THE KOLOZSVÁRY HOUSE
The third palace built by Sztarill Ferenc in Ferdinand Square.
Jewelry store, fashion salon, luxury living quarters
The Kolozsváry Palace on Iosif Vulcan Street no. 2 was built between 1910 and 1912 for jeweler Sándor Kolozsváry, who had ordered its construction. He was the owner of the built-up land at the intersection between Iosif Vulcan Street and Piața Ferdinand (Ferdinand Square), and the construction was finalized by his widow.
The old house which had been located on this land was demolished in 1910, and the land itself was highly priced on the real estate market of the time.
The Kolozsváry (Kolozsvári) family had owned the oldest jewelry store in Oradea ever since 1792 (Strada Principală (Main Street) no. 293). They sold jewelry-related items, precious gems, diamonds, brilliants and other Baroque silver objects (silverware, lampstands).
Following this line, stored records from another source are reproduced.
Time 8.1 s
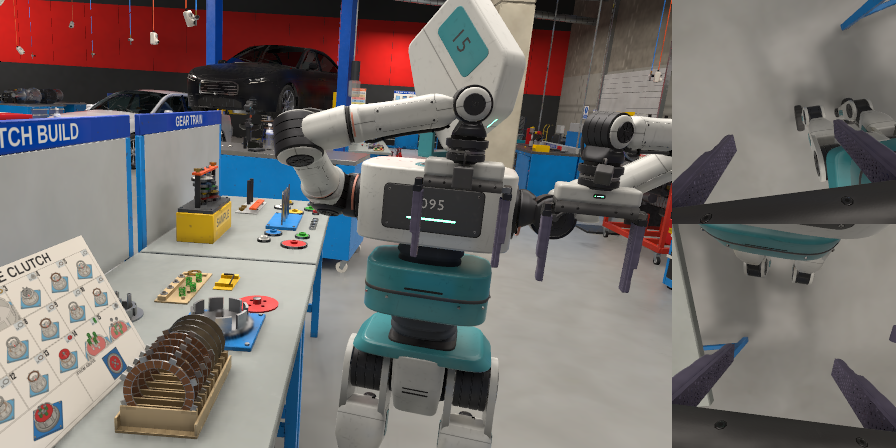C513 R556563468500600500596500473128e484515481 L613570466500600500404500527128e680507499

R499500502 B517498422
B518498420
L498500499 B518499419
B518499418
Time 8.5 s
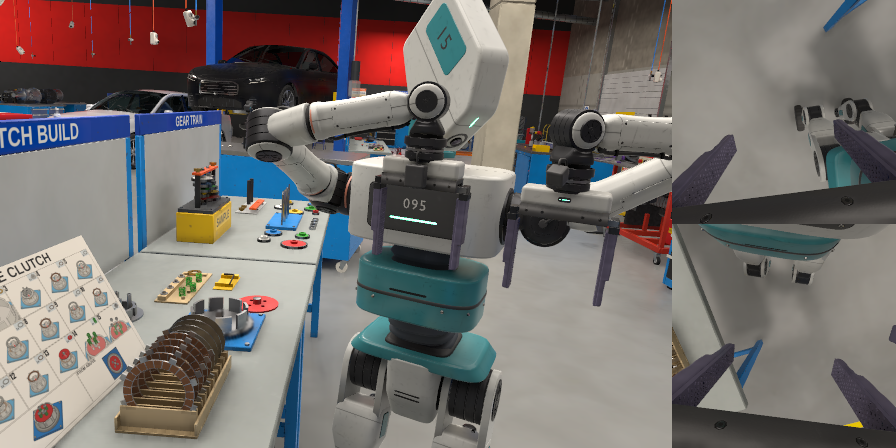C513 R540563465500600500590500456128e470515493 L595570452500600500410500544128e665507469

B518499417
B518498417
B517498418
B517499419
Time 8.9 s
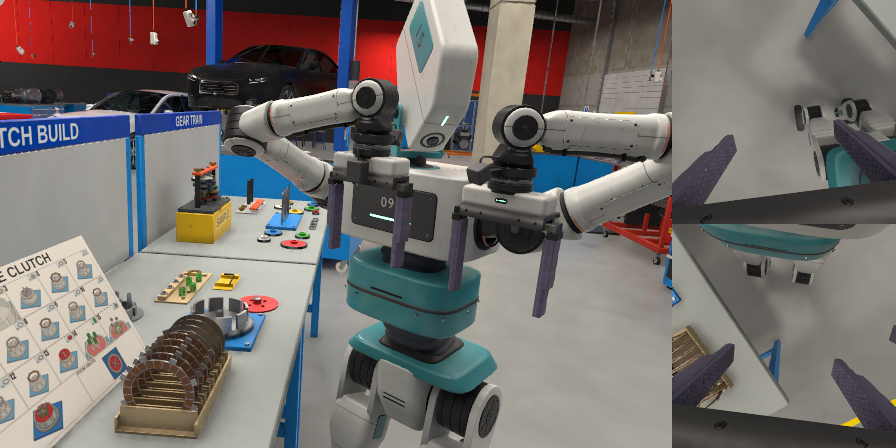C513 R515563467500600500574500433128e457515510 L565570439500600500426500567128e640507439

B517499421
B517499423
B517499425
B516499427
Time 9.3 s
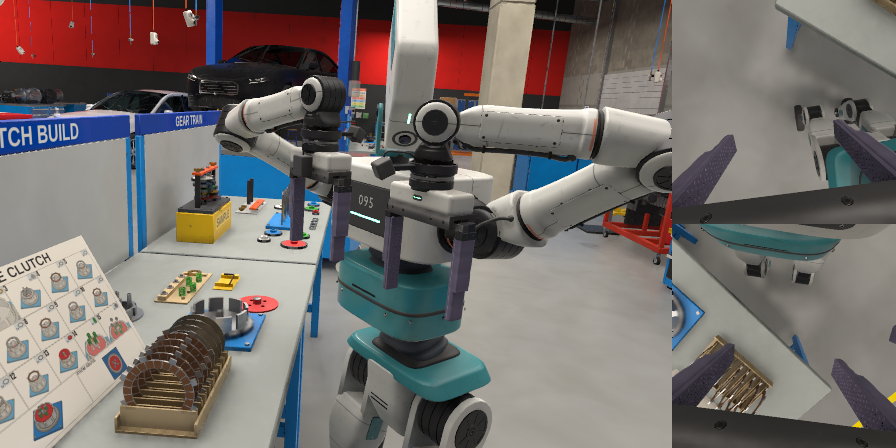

In the list of industrialists and salesmen of 1892, two jewelers were registered at the old address: Sándor Kolozsári and Sándor Kolozsváry, Jr.
The three-floor corner building was erected based on the plans of local constructor Sztarill Ferenc, being the third palace he built in this small square (the Poynár House, the Sztarill Palace).
As was the case with the Miksa Moskovits Palace built by Kálmán Rimanóczy, Jr., ribbed plates made from reinforced concrete were used for the supporting structure, which was also designed by Professor Szilárd Zielinszky of Budapest. Due to the metallic structure, the mezzanine and the upper-floor balconies protrude through the surface of the façade and appear as if suspended in thin air.
The building is a modern tenement house with few decorations, but it has had electricity, along with all of the utilities requested at the time, from the very beginning.
The owner ran his jewelry store in the new building, being neighbored by the Markovits and Weinberger fashion store, while the mezzanine was home to a fashion salon. The upper floors comprised spacious, luxury living quarters, some with seven rooms. On the façade on the side of Republicii Street is a coat of arms enclosed in an oval frame (probably the coat of arms of the Kolozsváry / Kolosváry family, who had gained their title of nobility in the 18th century).
After 1920, the ground floor of the building housed a fabric store, Vadas Üzlet, opened by Vadas Stefan and Vadas Eugen, and the second floor was the headquarters of Doctor Kovacs Jenő. In 1944, Doctor Kovacs Jenő fell victim to deportation, and, after 1949, the store was nationalized by the communist regime. (the information in this paragraph is complete due to the help of Mrs. Vadas Juliana, the daughter of Mr. Vadas Stefan).